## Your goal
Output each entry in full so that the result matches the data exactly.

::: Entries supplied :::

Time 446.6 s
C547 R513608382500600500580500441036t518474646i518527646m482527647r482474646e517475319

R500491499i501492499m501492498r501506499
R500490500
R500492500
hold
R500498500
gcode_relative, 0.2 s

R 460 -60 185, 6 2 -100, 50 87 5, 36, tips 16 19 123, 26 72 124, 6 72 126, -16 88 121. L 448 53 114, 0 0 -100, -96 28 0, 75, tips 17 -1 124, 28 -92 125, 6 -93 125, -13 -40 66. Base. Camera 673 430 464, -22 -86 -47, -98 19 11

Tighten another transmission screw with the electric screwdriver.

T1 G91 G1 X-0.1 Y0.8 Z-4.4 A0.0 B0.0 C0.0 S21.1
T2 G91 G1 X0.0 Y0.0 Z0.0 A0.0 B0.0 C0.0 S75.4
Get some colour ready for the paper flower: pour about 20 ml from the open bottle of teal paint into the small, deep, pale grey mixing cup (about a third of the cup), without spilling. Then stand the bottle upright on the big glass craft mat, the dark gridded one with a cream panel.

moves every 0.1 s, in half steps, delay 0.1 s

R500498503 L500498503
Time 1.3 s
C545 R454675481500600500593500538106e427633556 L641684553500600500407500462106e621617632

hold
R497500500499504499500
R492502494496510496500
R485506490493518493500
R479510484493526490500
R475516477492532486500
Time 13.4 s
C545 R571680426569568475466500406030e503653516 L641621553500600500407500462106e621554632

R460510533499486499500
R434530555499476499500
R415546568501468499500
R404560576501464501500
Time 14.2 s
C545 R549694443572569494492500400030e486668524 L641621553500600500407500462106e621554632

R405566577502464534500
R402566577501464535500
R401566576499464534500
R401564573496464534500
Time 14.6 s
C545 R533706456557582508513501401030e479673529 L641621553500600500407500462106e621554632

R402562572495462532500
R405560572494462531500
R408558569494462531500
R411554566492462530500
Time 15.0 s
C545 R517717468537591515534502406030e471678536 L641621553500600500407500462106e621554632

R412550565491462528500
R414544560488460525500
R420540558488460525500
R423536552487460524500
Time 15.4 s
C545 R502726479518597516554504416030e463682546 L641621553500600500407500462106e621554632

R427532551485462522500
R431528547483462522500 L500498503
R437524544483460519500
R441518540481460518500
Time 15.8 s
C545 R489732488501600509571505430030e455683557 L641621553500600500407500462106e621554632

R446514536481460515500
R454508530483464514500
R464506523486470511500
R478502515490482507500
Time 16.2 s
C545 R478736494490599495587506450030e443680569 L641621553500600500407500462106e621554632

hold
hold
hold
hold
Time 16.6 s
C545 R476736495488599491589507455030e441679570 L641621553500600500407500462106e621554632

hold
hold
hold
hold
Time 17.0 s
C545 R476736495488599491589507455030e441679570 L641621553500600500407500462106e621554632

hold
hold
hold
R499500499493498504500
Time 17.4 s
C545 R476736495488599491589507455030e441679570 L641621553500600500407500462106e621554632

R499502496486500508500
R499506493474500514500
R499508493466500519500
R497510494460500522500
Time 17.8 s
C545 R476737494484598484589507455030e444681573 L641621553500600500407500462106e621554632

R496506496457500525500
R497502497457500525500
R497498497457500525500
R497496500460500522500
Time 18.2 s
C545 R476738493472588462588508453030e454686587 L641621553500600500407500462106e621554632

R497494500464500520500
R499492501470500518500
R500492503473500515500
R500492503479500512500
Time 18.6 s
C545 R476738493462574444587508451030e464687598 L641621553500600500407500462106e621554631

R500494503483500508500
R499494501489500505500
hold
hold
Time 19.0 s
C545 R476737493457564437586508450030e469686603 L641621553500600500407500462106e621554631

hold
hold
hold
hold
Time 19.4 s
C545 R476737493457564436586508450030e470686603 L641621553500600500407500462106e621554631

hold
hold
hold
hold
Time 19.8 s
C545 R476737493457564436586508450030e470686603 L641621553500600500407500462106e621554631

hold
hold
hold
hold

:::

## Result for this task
Time 446.6 s
C547 R513608382500600500580500441036t518474646i518527646m482527647r482474646e517475319

R500491499i501492499m501492498r501506499
R500490500
R500492500
hold
R500498500
gcode_relative, 0.2 s

R 460 -60 185, 6 2 -100, 50 87 5, 36, tips 16 19 123, 26 72 124, 6 72 126, -16 88 121. L 448 53 114, 0 0 -100, -96 28 0, 75, tips 17 -1 124, 28 -92 125, 6 -93 125, -13 -40 66. Base. Camera 673 430 464, -22 -86 -47, -98 19 11

Tighten another transmission screw with the electric screwdriver.

T1 G91 G1 X-0.1 Y0.8 Z-4.4 A0.0 B0.0 C0.0 S21.1
T2 G91 G1 X0.0 Y0.0 Z0.0 A0.0 B0.0 C0.0 S75.4
Get some colour ready for the paper flower: pour about 20 ml from the open bottle of teal paint into the small, deep, pale grey mixing cup (about a third of the cup), without spilling. Then stand the bottle upright on the big glass craft mat, the dark gridded one with a cream panel.

moves every 0.1 s, in half steps, delay 0.1 s

R500498503 L500498503
Time 1.3 s
C545 R454675481500600500593500538106e427633556 L641684553500600500407500462106e621617632

hold
R497500500499504499500
R492502494496510496500
R485506490493518493500
R479510484493526490500
R475516477492532486500
Time 13.4 s
C545 R571680426569568475466500406030e503653516 L641621553500600500407500462106e621554632

R460510533499486499500
R434530555499476499500
R415546568501468499500
R404560576501464501500
Time 14.2 s
C545 R549694443572569494492500400030e486668524 L641621553500600500407500462106e621554632

R405566577502464534500
R402566577501464535500
R401566576499464534500
R401564573496464534500
Time 14.6 s
C545 R533706456557582508513501401030e479673529 L641621553500600500407500462106e621554632

R402562572495462532500
R405560572494462531500
R408558569494462531500
R411554566492462530500
Time 15.0 s
C545 R517717468537591515534502406030e471678536 L641621553500600500407500462106e621554632

R412550565491462528500
R414544560488460525500
R420540558488460525500
R423536552487460524500
Time 15.4 s
C545 R502726479518597516554504416030e463682546 L641621553500600500407500462106e621554632

R427532551485462522500
R431528547483462522500 L500498503
R437524544483460519500
R441518540481460518500
Time 15.8 s
C545 R489732488501600509571505430030e455683557 L641621553500600500407500462106e621554632

R446514536481460515500
R454508530483464514500
R464506523486470511500
R478502515490482507500
Time 16.2 s
C545 R478736494490599495587506450030e443680569 L641621553500600500407500462106e621554632

hold
hold
hold
hold
Time 16.6 s
C545 R476736495488599491589507455030e441679570 L641621553500600500407500462106e621554632

hold
hold
hold
hold
Time 17.0 s
C545 R476736495488599491589507455030e441679570 L641621553500600500407500462106e621554632

hold
hold
hold
R499500499493498504500
Time 17.4 s
C545 R476736495488599491589507455030e441679570 L641621553500600500407500462106e621554632

R499502496486500508500
R499506493474500514500
R499508493466500519500
R497510494460500522500
Time 17.8 s
C545 R476737494484598484589507455030e444681573 L641621553500600500407500462106e621554632

R496506496457500525500
R497502497457500525500
R497498497457500525500
R497496500460500522500
Time 18.2 s
C545 R476738493472588462588508453030e454686587 L641621553500600500407500462106e621554632

R497494500464500520500
R499492501470500518500
R500492503473500515500
R500492503479500512500
Time 18.6 s
C545 R476738493462574444587508451030e464687598 L641621553500600500407500462106e621554631

R500494503483500508500
R499494501489500505500
hold
hold
Time 19.0 s
C545 R476737493457564437586508450030e469686603 L641621553500600500407500462106e621554631

hold
hold
hold
hold
Time 19.4 s
C545 R476737493457564436586508450030e470686603 L641621553500600500407500462106e621554631

hold
hold
hold
hold
Time 19.8 s
C545 R476737493457564436586508450030e470686603 L641621553500600500407500462106e621554631

hold
hold
hold
hold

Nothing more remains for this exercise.